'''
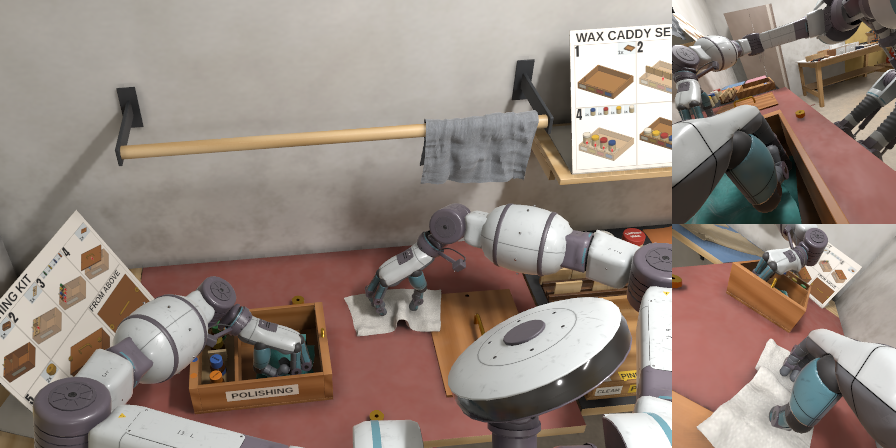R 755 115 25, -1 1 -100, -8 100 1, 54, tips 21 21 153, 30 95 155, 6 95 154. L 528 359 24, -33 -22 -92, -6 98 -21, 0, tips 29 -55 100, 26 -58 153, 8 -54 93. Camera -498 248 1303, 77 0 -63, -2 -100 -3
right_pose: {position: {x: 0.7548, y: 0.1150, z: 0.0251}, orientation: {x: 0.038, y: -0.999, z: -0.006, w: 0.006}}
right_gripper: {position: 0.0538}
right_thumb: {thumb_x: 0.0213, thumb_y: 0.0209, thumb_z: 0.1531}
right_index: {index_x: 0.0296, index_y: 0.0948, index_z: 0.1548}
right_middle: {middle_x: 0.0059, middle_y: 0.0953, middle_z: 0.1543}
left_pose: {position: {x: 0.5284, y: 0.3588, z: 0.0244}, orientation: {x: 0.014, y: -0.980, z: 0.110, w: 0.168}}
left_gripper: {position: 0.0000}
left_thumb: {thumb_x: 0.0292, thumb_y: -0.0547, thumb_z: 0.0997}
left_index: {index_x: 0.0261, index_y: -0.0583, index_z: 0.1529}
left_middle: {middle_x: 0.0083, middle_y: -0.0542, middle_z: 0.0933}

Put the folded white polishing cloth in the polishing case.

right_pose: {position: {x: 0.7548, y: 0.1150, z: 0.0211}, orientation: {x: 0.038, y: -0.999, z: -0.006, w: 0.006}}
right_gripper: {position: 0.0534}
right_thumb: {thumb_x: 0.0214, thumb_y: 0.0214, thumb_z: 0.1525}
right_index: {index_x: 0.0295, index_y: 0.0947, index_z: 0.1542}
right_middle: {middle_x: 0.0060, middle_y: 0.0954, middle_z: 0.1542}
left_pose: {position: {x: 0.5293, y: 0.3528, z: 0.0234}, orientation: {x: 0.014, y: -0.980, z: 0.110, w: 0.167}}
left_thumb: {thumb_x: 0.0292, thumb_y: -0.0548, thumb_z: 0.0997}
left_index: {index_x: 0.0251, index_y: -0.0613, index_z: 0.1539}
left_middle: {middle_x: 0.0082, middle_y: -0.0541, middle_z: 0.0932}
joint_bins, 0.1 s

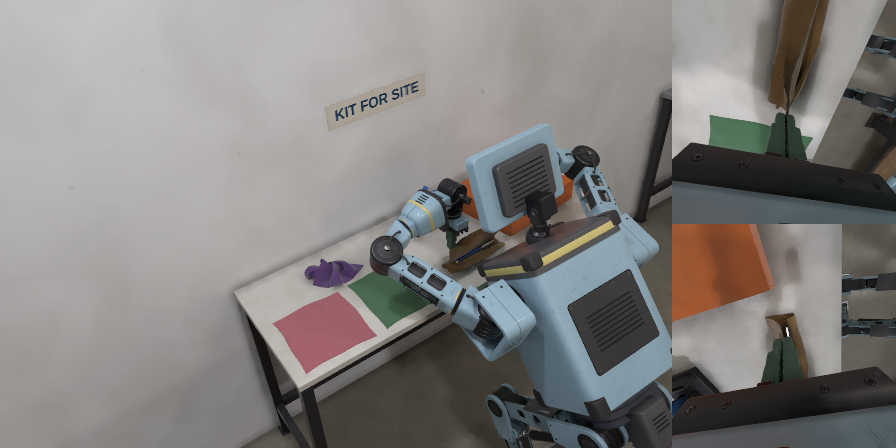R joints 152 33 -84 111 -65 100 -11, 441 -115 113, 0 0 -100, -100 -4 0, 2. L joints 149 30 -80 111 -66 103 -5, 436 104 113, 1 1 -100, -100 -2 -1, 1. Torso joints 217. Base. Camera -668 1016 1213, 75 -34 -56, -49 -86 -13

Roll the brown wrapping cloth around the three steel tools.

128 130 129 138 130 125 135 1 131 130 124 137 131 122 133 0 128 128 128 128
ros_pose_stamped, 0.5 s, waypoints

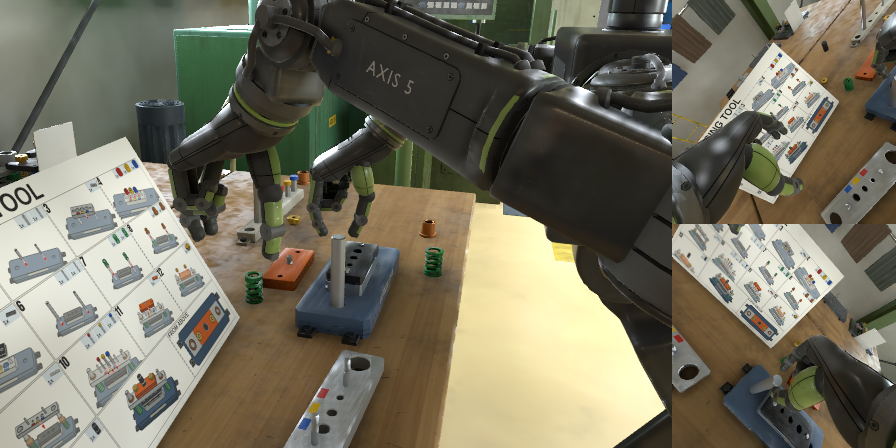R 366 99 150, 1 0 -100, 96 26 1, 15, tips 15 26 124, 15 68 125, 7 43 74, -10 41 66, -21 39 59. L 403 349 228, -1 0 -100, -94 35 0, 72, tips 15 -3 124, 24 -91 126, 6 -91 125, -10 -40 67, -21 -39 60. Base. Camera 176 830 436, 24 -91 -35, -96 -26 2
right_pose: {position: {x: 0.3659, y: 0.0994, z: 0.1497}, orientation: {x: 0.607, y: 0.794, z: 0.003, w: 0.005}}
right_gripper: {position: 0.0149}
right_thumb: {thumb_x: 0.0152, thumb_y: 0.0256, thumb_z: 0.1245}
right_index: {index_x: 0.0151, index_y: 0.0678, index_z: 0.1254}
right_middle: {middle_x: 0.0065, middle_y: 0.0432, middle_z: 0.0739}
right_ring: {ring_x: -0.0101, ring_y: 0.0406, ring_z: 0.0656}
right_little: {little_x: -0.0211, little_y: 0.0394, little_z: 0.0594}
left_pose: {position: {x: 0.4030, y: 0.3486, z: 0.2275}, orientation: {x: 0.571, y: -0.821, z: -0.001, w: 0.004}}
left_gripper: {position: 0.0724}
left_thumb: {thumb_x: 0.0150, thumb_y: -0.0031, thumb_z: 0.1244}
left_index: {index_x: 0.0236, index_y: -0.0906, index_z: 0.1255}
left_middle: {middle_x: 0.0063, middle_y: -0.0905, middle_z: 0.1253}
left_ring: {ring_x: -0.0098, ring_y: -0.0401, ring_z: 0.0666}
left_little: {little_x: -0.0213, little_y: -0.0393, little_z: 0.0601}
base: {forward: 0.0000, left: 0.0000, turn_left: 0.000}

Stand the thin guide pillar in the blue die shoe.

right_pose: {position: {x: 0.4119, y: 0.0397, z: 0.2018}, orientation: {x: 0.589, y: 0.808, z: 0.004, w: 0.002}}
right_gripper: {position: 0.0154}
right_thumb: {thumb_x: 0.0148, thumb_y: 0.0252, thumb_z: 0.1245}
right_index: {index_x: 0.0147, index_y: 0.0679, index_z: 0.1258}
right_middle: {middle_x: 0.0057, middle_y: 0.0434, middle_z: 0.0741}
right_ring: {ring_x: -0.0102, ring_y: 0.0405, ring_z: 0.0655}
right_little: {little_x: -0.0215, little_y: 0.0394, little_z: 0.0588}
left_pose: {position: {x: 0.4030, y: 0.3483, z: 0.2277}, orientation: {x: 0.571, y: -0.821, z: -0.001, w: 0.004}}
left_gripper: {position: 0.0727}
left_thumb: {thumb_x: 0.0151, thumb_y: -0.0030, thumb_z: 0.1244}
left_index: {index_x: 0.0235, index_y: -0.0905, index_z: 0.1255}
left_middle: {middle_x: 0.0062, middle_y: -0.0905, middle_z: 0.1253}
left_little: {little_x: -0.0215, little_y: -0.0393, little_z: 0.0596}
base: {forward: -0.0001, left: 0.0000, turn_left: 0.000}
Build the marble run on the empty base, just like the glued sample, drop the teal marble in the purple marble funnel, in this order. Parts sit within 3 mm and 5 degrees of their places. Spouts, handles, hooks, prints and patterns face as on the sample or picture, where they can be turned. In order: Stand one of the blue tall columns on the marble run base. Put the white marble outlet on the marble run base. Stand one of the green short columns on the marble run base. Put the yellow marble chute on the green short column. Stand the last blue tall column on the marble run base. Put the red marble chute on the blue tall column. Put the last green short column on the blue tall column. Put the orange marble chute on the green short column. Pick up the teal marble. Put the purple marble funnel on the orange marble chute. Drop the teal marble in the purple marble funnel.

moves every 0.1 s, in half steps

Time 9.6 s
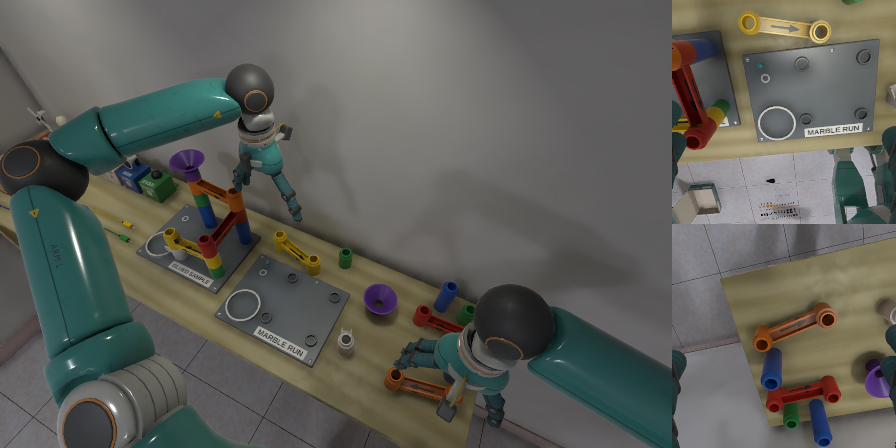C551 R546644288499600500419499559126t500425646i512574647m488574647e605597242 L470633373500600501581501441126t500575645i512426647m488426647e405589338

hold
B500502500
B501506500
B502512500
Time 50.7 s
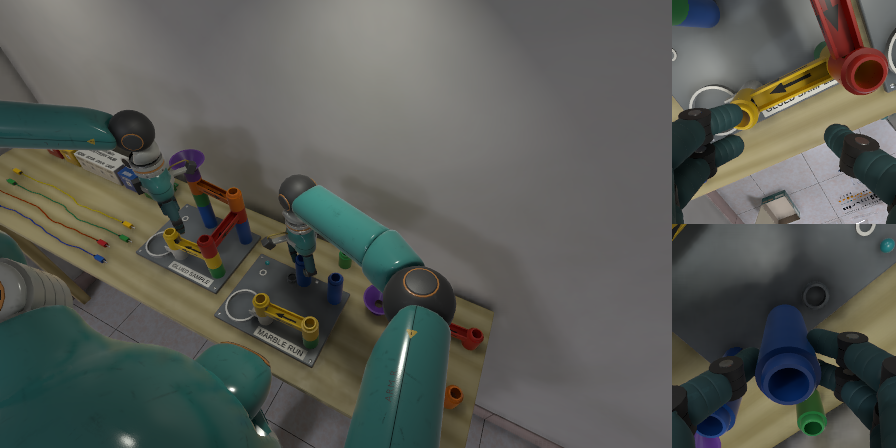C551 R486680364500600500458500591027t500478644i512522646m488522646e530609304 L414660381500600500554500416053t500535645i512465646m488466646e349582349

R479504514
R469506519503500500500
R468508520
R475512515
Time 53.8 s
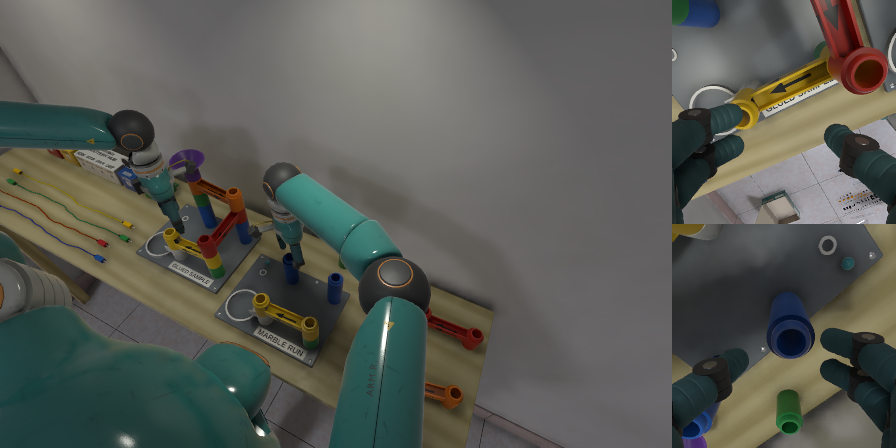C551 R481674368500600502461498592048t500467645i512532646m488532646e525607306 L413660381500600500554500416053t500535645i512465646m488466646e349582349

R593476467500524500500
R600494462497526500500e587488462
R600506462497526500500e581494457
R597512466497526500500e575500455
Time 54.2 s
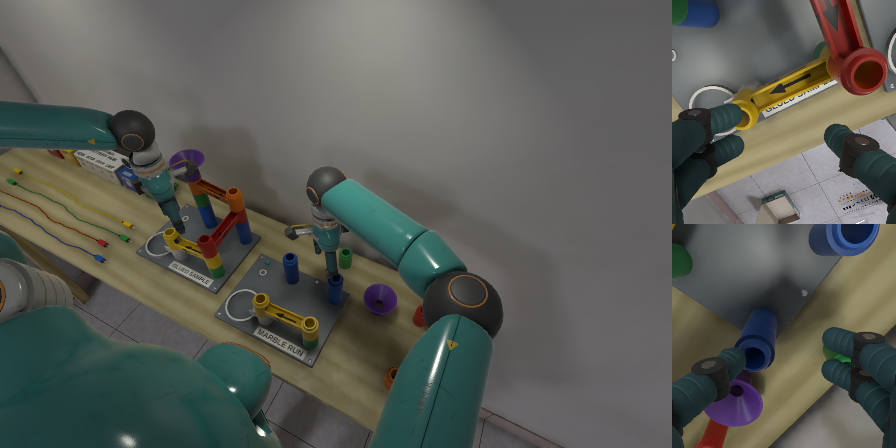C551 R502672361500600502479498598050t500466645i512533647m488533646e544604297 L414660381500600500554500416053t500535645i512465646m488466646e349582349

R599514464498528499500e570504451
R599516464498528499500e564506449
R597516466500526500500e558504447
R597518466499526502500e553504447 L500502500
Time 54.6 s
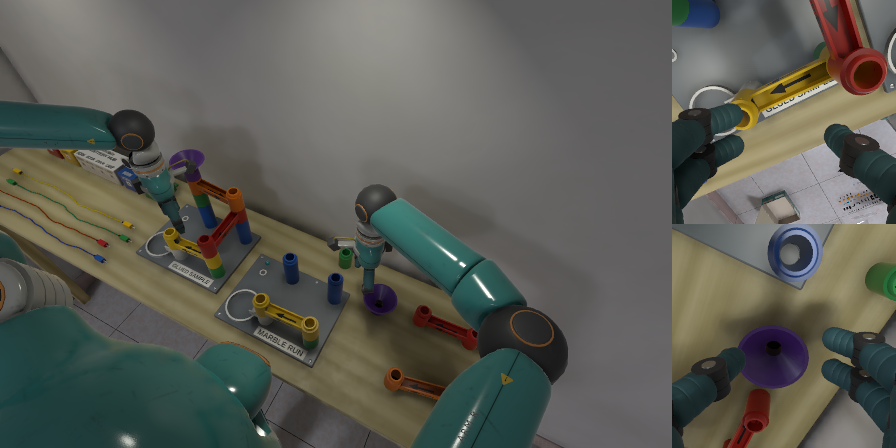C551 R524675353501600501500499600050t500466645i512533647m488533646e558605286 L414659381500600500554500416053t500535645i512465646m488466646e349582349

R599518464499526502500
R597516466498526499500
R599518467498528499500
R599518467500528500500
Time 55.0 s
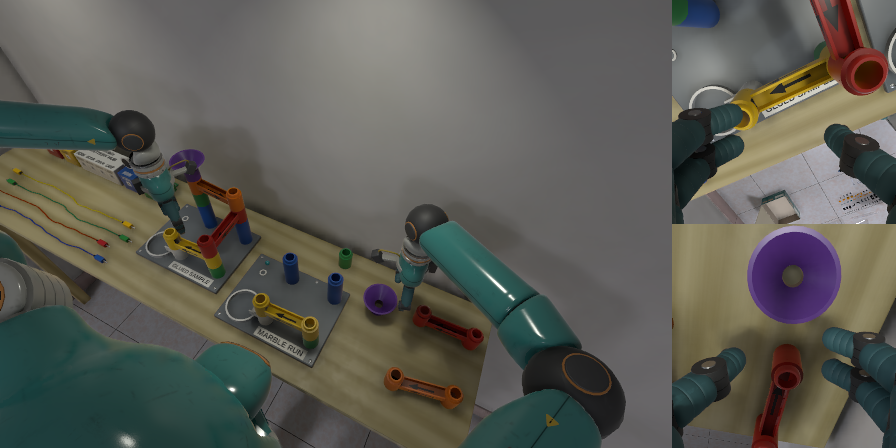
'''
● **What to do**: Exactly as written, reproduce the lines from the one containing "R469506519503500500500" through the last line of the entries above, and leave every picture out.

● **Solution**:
R469506519503500500500
R468508520
R475512515
Time 53.8 s
C551 R481674368500600502461498592048t500467645i512532646m488532646e525607306 L413660381500600500554500416053t500535645i512465646m488466646e349582349

R593476467500524500500
R600494462497526500500e587488462
R600506462497526500500e581494457
R597512466497526500500e575500455
Time 54.2 s
C551 R502672361500600502479498598050t500466645i512533647m488533646e544604297 L414660381500600500554500416053t500535645i512465646m488466646e349582349

R599514464498528499500e570504451
R599516464498528499500e564506449
R597516466500526500500e558504447
R597518466499526502500e553504447 L500502500
Time 54.6 s
C551 R524675353501600501500499600050t500466645i512533647m488533646e558605286 L414659381500600500554500416053t500535645i512465646m488466646e349582349

R599518464499526502500
R597516466498526499500
R599518467498528499500
R599518467500528500500
Time 55.0 s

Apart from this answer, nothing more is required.